A recent ninth international editorial meeting at NAST had decided to publish all 10 volumes by 2030. The chief editor of FoN is Dr. Mark F. Watson. He is affiliated with RBGE. The editors are Dr.Keshab Raj Rajbhandari and Prof. Dr. Krishna Kumar Shrestha from Nepal, Dr. Shinobu Akiyama from the National Science Museum in Japan, Prof. Dr. Hiroshi Ikeda from the University of Tokyo, and Dr. Colin A. Pendry from RBGE. These botanists are experts in the taxonomy and nomenclature of plant species.

Mark F. Watson the head of major Floras at RBGE, is optimistic about accomplishing the task and finishing work on all the volumes in the new provided time frame.

“Enthusiasm and activity on the flora of Nepal are rising with each day, and we are all very optimistic about completing the much-needed comprehensive scientifically authoritative documentation of the plants of Nepal timely,” said Watson.

There is a pressing need for this data, and the authors set the ambitious target of completing the publication by 2030, in line with the Montreal-Kunming Global Biodiversity Framework.

According to Saroj Chaudhary, deputy director general at the Department of Plant Resources, the meeting decided to publish three volumes by December 2025 and all the remaining volumes by 2030. Chaudhary said that the families in Volume 1 (Pteridophytes and Gymnosperms) and 9 (Cyperaceae and Poaceae) will be handled by Nepal, Volumes 5 (Apiaceae, etc.) and 6 (Ericaceae, Primulaceae, Gentianaceae, etc.) by the UK, and Japan is given responsibility for Volume 2 (Ranunculaceae, Caryophyllaceae, Polygonaceae) and 8 (Asteraceae, Campanulaceae, Rubi, etc.).

For timely publication and sorting out the editing process, the relevant persons decided to hold an online meeting every six months to improve the editorial process by strengthening the coordination and efficiency of the editorial team (editors and volume editors) and to develop editorial skills in Nepal in the next generation.
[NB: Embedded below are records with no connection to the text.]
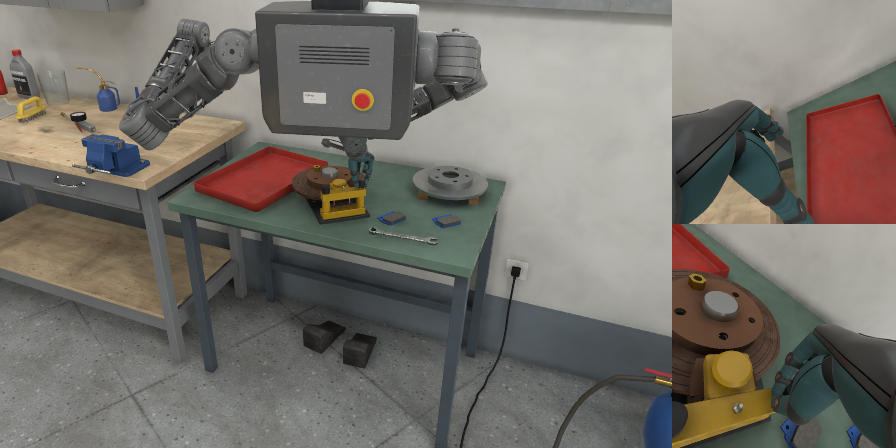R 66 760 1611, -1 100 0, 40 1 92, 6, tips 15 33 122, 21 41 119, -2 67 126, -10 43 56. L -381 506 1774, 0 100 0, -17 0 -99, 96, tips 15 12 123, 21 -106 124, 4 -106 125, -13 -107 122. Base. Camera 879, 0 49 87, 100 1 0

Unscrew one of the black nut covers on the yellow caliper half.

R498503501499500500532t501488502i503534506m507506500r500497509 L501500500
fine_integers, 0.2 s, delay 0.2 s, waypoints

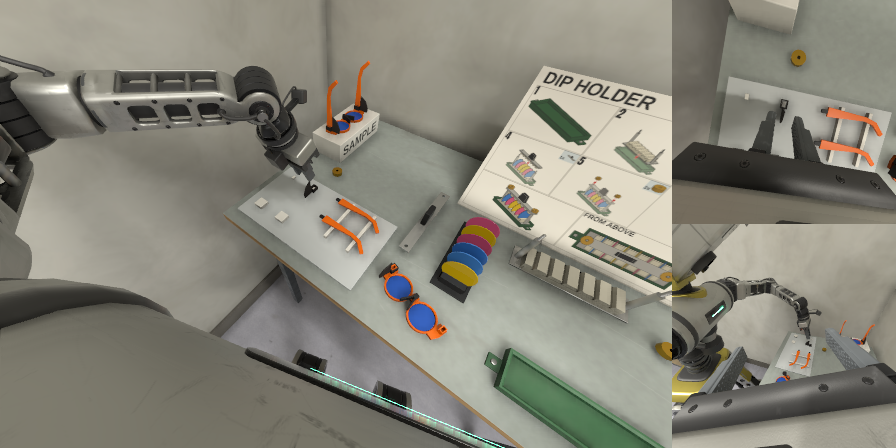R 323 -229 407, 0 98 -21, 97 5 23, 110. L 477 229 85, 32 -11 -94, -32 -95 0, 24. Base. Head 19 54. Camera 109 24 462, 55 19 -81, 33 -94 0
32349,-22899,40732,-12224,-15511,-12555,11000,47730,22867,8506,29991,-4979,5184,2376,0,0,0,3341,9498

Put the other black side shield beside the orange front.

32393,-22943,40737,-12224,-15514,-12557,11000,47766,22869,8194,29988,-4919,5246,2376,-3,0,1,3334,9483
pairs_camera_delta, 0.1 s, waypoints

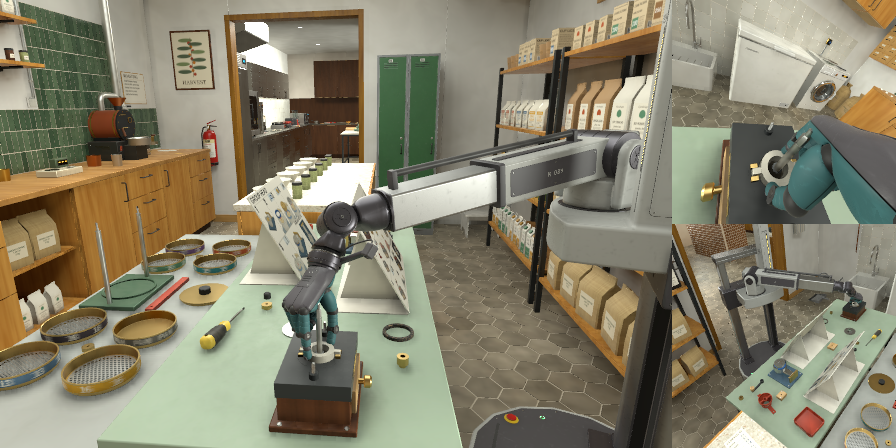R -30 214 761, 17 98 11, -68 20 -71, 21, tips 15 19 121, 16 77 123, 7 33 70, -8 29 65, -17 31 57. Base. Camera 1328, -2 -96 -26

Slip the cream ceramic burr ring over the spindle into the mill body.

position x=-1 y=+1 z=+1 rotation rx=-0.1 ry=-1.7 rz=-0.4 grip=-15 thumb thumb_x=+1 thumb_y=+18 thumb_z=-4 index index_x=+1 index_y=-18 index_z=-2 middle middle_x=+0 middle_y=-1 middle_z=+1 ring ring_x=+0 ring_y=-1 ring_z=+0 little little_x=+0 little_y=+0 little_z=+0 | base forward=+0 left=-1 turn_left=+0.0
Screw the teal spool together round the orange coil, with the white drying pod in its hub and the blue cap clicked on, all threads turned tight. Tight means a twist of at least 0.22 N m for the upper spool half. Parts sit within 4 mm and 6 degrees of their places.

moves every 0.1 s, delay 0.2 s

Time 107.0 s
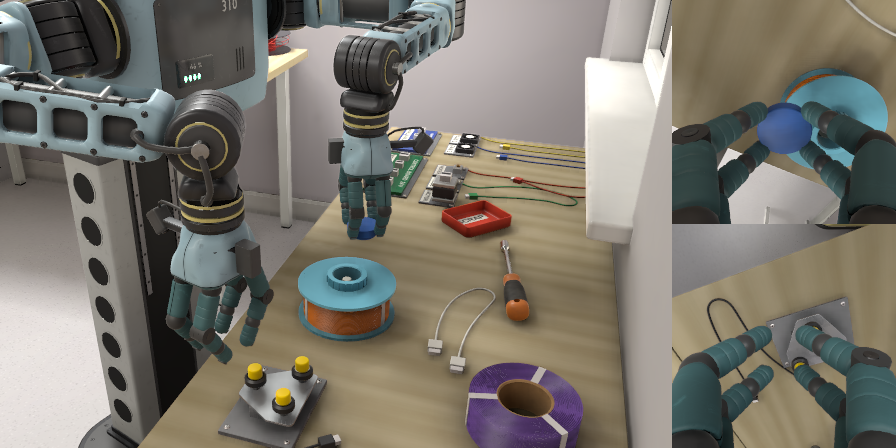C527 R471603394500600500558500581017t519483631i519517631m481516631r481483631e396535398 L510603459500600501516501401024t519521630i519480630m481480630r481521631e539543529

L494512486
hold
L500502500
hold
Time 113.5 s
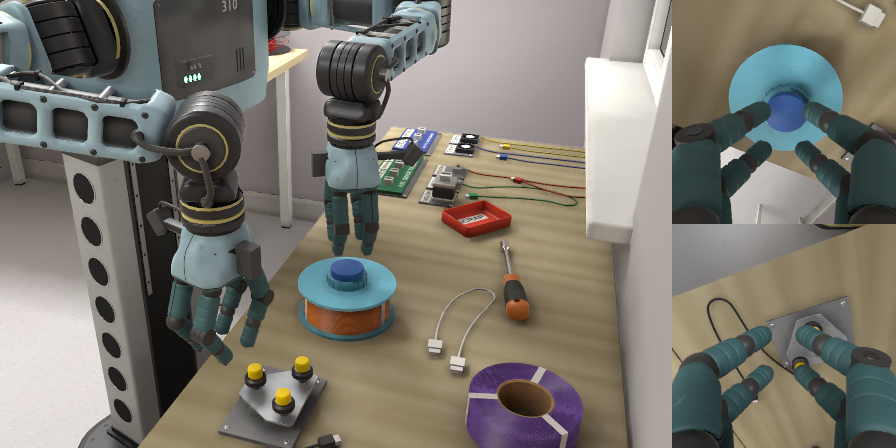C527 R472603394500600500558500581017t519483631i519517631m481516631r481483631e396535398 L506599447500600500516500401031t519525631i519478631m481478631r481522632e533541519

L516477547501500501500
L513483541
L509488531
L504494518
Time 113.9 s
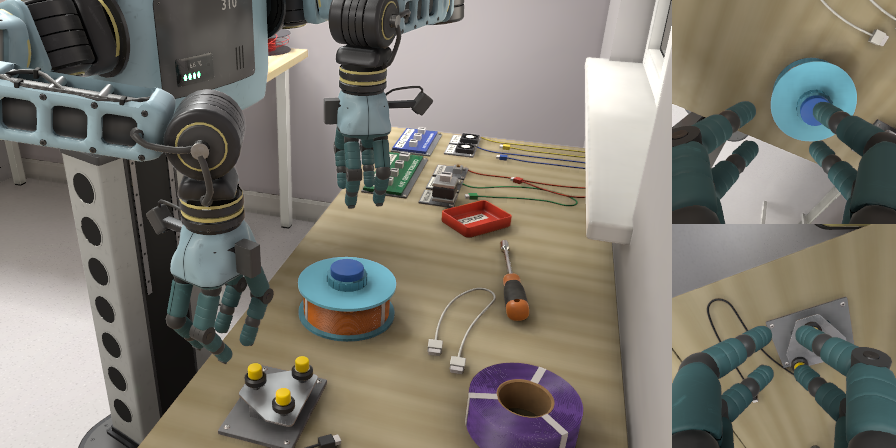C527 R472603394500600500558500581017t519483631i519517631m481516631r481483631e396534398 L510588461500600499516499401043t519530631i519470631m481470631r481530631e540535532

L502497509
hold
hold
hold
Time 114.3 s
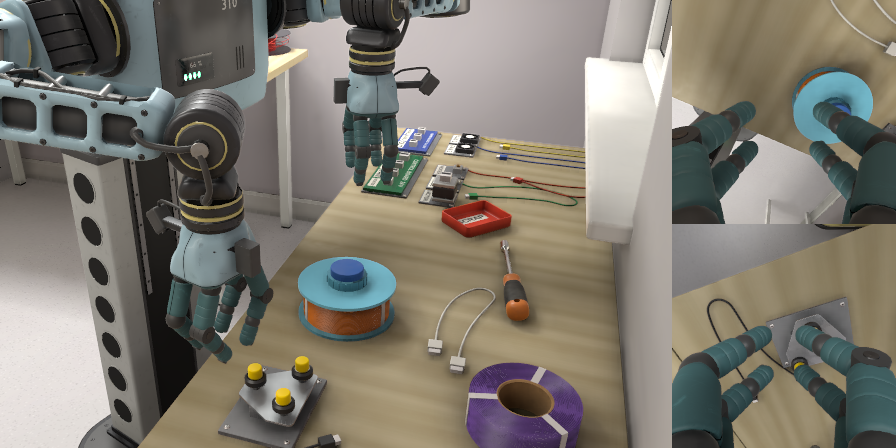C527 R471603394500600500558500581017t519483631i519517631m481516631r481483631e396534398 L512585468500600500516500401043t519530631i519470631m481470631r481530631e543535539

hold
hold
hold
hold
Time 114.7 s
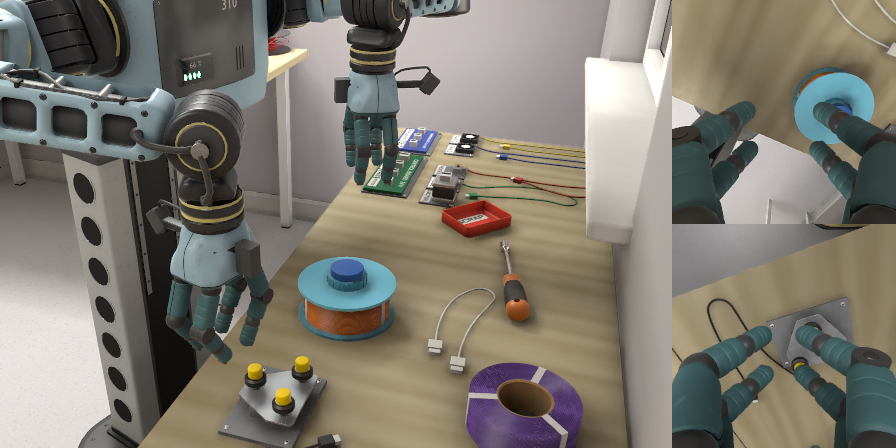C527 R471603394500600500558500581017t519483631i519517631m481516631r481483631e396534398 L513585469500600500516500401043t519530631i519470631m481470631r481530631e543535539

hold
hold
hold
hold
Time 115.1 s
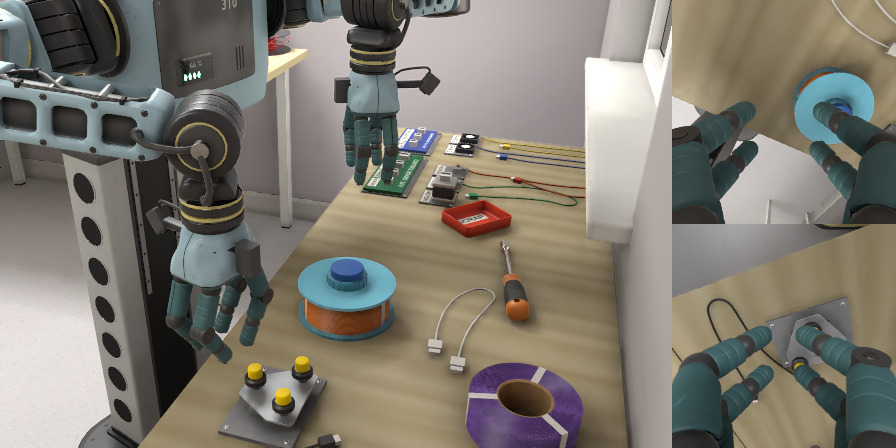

Earlier, the contributor used to work on a volunteer basis.  and decided to seek additional funds and resources for the timely completion of this project.

“The meeting decided on providing additional resources to the contributor. This will give rise in the number of contributors and interns working on this project,’ said Sandesh Bhattarai, a taxonomist working at NAST.

He said that the meeting decided to maximize the quality of accounts through the early involvement of global experts in plant groups. By linking in with the World Flora Online Taxonomic Expert Networks, Flora of India/Botanical Survey of India, Flora of Thailand, and Flora of the Pan Himalaya and making use of published illustrations in the Flora of Bhutan, Flora of China, and Flora of India, and looking to utilize drawings in postgraduate student thesis and potentially the Flora of Pakistan.

Watson said that the active participation of botanists is creating hope for timely publication.

“I am very pleased with the active participation of botanists in Nepal in recent times, particularly the younger generation and their inspiring seniors and I am confident that the flora is now on the right track and will be completed,” he said.